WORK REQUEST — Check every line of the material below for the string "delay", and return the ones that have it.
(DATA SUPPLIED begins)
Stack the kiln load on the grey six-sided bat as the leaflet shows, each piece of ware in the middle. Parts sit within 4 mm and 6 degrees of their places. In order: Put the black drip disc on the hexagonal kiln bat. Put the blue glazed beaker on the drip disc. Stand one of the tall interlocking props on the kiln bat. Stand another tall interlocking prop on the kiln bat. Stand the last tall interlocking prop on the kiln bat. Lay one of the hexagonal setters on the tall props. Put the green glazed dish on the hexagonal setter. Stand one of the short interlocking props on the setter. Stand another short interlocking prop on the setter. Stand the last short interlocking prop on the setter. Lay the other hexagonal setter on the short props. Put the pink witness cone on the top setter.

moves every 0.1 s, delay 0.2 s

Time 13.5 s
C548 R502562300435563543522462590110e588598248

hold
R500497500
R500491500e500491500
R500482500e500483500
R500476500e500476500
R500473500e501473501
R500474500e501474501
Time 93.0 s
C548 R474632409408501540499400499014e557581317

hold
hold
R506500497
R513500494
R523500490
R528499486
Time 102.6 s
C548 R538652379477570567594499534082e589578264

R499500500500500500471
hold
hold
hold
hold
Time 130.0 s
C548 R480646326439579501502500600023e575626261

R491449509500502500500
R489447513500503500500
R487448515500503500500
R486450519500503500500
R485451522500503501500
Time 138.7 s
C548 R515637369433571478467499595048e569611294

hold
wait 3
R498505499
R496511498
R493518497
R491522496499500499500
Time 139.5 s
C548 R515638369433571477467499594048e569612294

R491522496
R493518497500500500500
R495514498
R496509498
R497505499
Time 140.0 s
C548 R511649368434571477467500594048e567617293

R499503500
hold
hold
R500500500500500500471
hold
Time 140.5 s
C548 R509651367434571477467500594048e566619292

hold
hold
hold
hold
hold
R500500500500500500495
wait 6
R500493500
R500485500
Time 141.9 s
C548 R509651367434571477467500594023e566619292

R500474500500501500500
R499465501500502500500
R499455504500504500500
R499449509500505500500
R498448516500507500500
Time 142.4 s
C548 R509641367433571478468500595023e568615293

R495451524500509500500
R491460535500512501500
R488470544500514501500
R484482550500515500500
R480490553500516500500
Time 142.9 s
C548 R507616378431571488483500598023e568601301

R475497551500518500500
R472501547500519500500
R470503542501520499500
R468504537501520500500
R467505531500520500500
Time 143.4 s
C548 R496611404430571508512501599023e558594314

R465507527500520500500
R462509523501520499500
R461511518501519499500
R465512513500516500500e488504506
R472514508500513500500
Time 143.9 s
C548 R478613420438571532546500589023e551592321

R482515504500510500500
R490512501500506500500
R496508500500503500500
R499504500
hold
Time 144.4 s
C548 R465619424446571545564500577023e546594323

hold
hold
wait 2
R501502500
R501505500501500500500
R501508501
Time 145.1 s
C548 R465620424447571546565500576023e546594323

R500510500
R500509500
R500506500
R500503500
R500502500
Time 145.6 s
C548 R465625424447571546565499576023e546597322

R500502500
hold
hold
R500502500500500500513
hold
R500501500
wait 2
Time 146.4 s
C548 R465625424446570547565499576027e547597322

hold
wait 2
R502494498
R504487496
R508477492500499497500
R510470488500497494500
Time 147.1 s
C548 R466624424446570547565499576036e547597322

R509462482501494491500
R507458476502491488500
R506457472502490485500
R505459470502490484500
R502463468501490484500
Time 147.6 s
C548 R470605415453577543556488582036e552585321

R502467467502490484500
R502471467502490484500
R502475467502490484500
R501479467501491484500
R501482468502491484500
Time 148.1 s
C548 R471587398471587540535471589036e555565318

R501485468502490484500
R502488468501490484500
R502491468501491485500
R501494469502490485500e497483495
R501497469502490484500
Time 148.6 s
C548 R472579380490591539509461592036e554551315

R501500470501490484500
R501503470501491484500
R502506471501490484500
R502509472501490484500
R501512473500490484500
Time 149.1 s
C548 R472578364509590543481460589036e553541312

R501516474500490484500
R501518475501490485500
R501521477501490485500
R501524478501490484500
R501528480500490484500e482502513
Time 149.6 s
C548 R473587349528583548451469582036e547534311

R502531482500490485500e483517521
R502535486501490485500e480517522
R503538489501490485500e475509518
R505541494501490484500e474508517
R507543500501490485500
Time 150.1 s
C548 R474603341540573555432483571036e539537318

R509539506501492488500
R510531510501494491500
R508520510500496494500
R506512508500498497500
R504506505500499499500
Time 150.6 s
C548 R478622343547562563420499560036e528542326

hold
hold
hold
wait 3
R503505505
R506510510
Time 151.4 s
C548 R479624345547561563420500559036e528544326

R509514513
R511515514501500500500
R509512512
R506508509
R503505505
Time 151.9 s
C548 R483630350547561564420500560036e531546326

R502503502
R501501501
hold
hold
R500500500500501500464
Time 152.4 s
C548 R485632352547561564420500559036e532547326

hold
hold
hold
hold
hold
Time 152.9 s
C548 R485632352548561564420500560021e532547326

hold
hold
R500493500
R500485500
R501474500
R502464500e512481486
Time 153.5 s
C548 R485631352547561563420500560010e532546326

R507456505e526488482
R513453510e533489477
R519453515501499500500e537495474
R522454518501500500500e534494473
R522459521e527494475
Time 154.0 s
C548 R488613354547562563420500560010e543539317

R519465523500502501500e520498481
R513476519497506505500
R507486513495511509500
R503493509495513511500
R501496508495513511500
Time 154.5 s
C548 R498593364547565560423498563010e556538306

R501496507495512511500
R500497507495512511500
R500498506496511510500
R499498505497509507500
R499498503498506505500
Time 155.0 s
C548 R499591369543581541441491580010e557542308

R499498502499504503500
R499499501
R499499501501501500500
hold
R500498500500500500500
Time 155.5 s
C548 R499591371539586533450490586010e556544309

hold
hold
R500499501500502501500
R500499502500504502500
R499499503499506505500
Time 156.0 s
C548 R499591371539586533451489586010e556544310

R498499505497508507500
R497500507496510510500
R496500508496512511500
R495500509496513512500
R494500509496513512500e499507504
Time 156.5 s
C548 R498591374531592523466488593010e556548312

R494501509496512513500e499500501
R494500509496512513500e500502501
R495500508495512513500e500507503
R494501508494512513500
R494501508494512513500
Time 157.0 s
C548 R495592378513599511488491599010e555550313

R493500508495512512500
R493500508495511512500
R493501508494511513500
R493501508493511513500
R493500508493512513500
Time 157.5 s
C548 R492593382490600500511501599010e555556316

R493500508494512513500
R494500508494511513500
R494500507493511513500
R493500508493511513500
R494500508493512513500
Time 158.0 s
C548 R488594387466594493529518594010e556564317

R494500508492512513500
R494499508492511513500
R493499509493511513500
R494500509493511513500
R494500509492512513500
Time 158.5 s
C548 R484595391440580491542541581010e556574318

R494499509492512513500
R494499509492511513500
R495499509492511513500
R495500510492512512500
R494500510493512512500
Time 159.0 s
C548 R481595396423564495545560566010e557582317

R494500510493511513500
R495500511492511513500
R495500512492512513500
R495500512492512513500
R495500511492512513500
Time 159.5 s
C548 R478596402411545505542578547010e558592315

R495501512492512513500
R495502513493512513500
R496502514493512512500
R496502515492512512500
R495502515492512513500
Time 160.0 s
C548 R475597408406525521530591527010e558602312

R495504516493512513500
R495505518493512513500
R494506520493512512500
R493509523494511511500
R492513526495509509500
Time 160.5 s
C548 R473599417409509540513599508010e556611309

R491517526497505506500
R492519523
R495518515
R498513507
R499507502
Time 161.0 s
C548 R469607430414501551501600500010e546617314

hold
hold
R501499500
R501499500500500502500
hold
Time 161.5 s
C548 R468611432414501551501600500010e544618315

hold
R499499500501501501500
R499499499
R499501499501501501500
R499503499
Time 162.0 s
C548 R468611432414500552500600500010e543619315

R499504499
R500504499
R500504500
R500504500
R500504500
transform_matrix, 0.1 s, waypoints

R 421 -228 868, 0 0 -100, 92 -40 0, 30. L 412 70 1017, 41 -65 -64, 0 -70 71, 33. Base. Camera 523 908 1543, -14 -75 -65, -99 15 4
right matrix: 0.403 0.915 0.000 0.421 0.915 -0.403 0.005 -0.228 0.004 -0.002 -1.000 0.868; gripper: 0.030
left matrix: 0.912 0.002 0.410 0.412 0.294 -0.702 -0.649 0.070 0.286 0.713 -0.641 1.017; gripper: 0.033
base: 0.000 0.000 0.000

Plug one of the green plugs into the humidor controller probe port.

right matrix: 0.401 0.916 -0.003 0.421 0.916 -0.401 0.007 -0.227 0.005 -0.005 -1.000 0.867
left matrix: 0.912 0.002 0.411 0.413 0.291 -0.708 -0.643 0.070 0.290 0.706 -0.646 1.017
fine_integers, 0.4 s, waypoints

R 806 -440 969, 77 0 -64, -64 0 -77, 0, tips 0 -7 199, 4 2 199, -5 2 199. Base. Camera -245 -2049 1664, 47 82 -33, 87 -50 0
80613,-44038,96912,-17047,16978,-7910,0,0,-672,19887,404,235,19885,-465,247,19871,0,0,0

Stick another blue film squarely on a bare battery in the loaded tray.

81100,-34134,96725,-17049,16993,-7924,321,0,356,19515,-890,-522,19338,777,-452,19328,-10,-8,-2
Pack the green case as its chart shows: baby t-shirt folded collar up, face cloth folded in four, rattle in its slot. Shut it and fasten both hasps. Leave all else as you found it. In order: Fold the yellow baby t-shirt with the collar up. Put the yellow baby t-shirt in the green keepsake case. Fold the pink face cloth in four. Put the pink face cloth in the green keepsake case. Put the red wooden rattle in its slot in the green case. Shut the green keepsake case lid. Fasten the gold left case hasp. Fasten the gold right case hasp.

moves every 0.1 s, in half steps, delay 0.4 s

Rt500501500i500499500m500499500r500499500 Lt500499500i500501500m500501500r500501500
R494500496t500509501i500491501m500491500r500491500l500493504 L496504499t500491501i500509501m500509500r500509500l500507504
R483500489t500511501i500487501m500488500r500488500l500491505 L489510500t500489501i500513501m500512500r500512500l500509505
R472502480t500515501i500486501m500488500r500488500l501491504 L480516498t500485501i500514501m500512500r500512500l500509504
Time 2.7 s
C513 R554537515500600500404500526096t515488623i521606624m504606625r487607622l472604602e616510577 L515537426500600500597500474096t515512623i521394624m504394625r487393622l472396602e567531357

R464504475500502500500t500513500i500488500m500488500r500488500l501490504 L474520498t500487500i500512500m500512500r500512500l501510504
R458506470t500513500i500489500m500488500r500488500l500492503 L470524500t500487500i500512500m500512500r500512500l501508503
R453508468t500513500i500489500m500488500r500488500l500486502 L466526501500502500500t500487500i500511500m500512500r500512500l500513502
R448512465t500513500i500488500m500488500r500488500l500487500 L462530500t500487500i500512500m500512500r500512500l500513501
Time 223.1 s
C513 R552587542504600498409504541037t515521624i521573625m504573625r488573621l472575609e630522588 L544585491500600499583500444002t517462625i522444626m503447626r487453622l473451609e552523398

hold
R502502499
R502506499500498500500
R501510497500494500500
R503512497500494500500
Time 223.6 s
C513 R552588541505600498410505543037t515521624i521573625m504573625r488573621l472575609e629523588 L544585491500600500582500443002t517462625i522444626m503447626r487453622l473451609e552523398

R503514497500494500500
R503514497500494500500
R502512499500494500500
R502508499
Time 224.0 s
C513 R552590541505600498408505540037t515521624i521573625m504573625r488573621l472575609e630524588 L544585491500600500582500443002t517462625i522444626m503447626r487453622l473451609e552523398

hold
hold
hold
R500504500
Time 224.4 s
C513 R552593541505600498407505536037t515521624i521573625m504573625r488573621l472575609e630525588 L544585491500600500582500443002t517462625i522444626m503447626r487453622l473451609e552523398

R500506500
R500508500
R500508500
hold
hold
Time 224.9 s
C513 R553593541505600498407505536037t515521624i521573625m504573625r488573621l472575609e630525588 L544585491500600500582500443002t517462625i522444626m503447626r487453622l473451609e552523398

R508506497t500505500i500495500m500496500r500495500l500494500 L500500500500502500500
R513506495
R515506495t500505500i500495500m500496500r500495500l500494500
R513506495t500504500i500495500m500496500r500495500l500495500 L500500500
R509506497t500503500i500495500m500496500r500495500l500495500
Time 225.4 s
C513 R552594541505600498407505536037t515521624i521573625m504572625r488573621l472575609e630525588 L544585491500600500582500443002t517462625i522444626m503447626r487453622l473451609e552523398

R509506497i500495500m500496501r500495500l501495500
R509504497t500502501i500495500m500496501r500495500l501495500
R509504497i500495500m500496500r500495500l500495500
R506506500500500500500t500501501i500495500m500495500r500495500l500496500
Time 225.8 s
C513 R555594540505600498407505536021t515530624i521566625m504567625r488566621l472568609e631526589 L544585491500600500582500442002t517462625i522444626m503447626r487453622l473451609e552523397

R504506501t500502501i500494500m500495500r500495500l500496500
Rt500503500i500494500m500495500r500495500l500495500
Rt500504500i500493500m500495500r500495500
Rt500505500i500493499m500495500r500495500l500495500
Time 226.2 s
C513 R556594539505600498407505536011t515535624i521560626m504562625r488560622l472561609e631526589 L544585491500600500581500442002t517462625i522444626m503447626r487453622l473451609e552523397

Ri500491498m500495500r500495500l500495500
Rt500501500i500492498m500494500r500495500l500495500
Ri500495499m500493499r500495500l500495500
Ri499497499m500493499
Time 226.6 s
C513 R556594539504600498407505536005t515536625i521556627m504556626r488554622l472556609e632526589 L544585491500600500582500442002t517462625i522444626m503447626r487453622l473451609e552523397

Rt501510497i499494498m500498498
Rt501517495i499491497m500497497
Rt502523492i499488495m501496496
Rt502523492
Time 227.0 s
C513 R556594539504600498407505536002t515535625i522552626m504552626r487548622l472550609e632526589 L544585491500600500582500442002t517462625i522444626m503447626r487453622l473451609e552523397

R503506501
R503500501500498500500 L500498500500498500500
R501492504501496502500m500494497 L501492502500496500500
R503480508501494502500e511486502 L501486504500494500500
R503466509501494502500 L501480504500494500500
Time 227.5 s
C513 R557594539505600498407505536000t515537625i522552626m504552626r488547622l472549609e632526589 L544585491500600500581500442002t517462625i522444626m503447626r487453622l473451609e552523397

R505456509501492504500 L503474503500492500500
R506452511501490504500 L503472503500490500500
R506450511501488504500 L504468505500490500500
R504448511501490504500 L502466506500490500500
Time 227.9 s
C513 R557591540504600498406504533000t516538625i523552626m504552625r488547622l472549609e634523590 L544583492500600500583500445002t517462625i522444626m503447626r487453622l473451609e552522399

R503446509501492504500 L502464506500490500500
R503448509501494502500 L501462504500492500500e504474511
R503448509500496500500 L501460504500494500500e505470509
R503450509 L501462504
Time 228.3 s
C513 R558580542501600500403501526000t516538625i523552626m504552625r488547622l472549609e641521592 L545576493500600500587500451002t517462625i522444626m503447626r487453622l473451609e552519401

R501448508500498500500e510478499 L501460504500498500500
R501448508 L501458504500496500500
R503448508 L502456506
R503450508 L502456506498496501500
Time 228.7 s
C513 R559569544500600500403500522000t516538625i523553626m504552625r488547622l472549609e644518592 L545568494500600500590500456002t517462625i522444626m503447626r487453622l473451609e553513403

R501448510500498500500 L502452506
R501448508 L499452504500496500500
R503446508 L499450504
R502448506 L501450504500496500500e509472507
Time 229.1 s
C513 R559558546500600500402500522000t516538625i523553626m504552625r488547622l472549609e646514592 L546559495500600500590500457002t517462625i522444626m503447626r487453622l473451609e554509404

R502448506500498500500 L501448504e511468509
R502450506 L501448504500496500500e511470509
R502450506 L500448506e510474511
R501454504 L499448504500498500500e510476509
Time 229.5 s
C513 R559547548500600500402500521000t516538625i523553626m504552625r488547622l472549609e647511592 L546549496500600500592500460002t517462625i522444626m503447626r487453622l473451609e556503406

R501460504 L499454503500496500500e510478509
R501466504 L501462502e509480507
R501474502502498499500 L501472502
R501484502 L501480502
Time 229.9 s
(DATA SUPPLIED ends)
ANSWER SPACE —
moves every 0.1 s, delay 0.2 s
moves every 0.1 s, in half steps, delay 0.4 s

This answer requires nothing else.